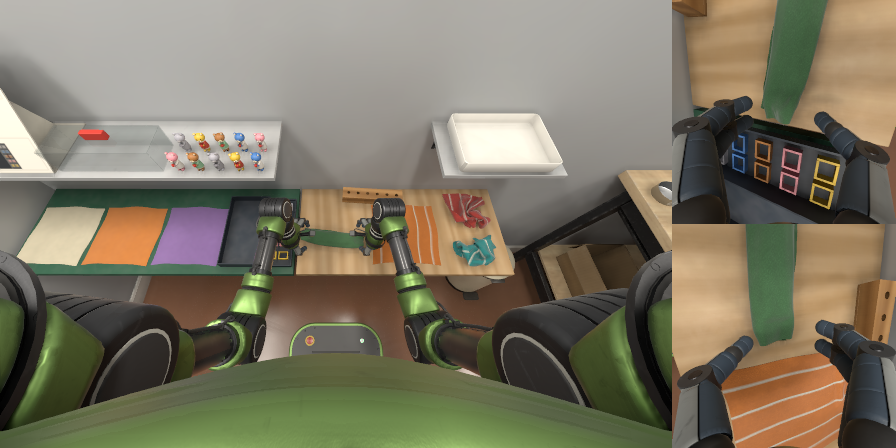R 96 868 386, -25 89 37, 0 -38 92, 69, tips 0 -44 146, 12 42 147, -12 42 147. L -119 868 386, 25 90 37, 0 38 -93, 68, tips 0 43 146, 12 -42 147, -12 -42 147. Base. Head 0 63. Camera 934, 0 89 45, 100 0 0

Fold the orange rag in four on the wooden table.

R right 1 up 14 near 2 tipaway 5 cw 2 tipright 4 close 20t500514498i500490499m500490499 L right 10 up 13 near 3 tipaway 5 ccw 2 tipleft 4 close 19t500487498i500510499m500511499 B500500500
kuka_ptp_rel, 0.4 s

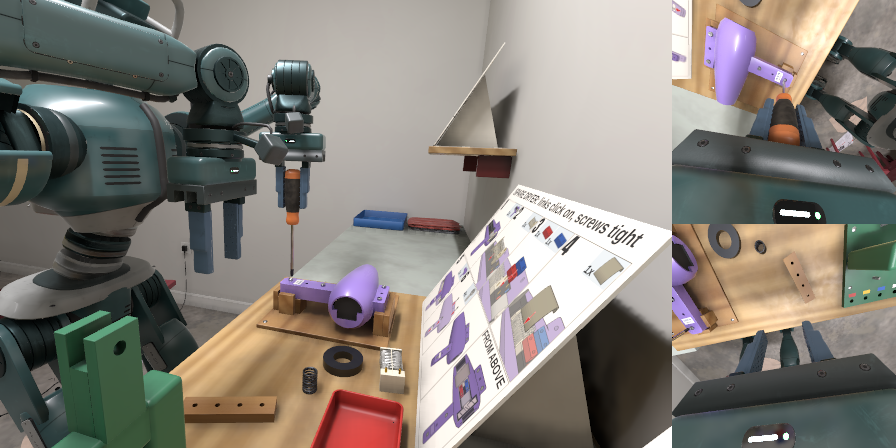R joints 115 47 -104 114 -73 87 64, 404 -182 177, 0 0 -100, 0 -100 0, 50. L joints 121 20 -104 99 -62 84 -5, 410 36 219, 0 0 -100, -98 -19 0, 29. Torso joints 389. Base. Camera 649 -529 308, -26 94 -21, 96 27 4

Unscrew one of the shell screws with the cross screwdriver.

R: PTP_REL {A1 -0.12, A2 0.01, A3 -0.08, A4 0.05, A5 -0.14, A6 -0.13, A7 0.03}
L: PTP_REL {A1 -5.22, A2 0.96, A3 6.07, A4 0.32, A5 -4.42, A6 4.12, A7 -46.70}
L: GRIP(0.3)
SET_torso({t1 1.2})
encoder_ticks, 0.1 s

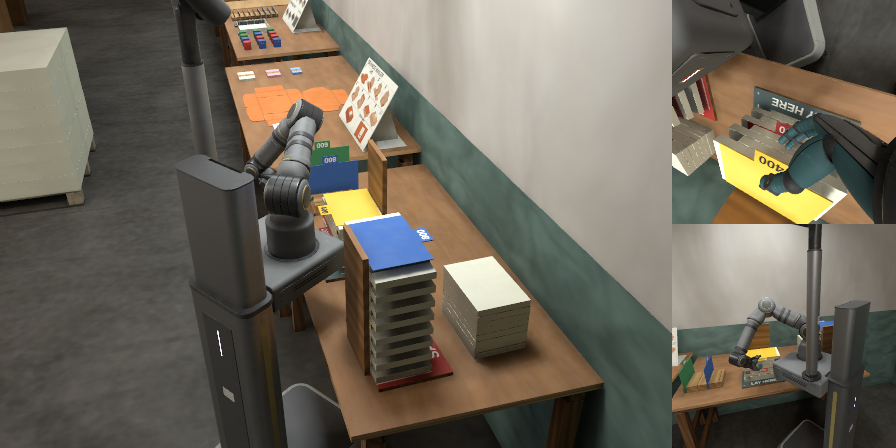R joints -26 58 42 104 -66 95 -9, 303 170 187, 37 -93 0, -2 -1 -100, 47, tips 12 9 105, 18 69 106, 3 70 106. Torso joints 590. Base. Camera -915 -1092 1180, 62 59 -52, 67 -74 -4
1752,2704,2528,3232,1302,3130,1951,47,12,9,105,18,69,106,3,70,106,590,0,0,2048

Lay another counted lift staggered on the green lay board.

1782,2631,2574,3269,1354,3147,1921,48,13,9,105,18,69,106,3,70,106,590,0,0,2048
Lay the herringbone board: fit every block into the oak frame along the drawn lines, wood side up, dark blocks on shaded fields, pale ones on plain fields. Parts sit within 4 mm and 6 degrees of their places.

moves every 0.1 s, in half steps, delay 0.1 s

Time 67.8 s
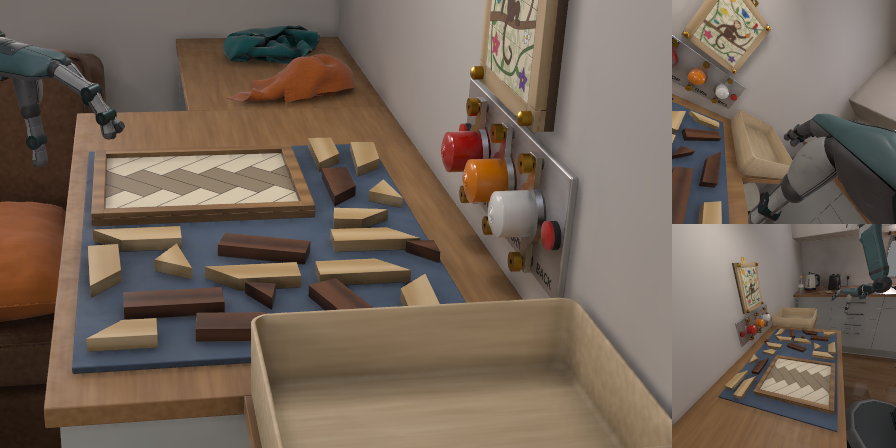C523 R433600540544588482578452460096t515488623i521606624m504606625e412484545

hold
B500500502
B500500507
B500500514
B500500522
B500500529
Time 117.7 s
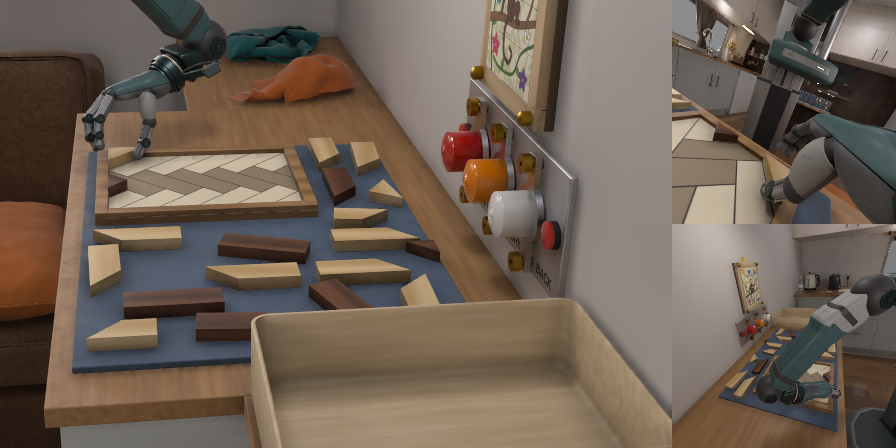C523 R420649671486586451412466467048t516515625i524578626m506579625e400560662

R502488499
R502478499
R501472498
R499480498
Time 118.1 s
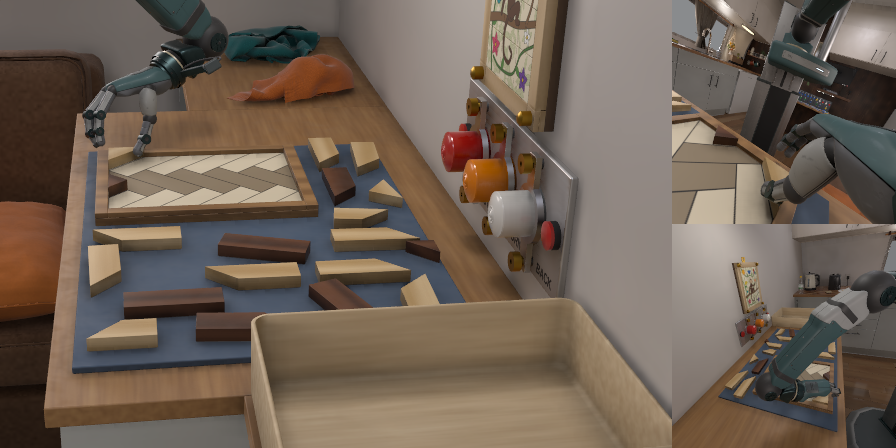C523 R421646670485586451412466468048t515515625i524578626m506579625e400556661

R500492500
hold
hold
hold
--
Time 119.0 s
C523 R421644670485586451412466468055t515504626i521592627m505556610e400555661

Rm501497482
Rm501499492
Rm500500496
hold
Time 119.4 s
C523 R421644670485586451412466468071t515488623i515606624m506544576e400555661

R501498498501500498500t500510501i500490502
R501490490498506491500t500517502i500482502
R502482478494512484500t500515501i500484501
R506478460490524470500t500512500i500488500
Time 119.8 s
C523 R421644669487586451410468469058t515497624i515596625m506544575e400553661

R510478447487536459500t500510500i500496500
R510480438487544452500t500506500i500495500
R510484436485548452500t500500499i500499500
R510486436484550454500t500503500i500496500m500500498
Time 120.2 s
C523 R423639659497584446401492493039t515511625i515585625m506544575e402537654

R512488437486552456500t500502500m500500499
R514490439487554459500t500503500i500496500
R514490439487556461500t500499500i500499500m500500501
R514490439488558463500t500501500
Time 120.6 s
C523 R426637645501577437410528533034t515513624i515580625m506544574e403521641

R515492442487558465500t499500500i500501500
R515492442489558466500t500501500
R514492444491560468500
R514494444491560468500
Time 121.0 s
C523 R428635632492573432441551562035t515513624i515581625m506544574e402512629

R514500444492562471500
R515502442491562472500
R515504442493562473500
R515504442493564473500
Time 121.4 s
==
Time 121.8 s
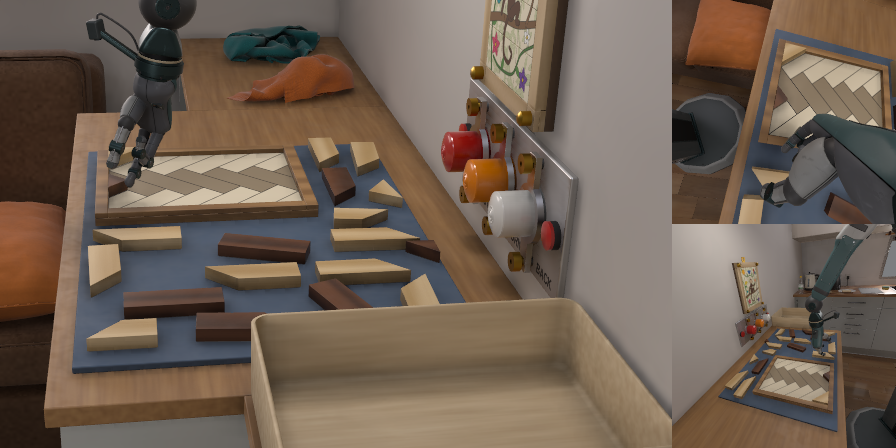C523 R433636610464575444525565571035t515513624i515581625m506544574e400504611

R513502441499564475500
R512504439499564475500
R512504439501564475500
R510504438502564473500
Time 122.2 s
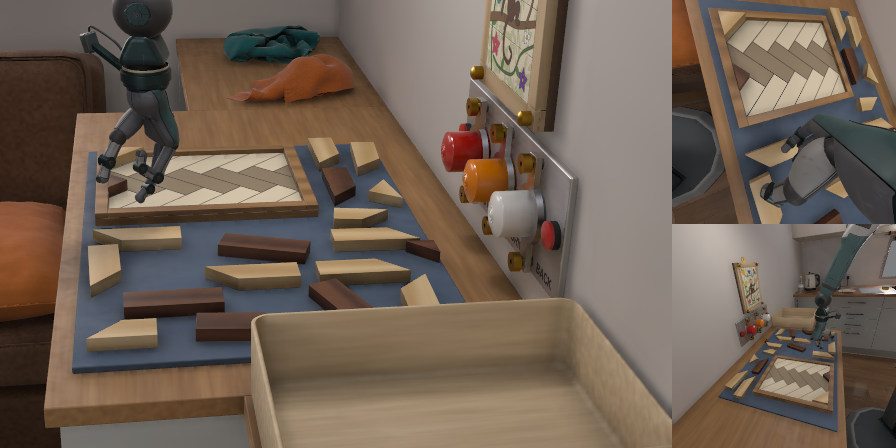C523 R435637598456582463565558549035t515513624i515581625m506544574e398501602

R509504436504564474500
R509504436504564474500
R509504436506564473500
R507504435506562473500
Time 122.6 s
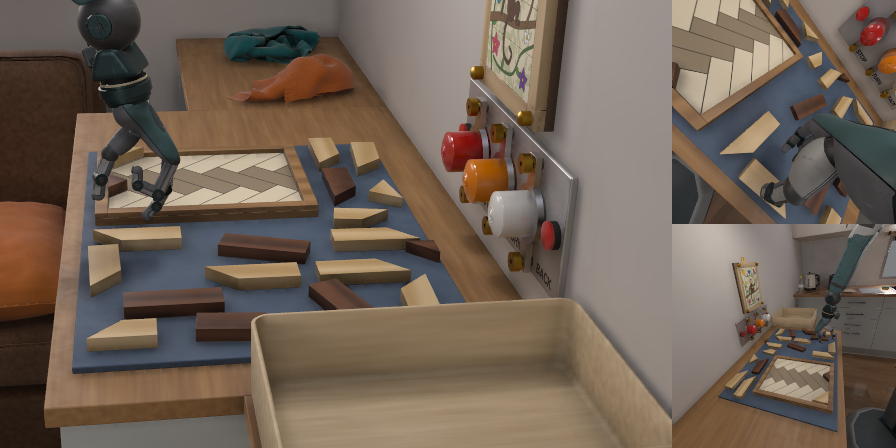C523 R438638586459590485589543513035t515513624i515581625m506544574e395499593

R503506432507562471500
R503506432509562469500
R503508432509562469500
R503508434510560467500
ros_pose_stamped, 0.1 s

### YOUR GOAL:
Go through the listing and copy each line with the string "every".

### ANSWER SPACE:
Lay the herringbone board: fit every block into the oak frame along the drawn lines, wood side up, dark blocks on shaded fields, pale ones on plain fields. Parts sit within 4 mm and 6 degrees of their places.
moves every 0.1 s, in half steps, delay 0.1 s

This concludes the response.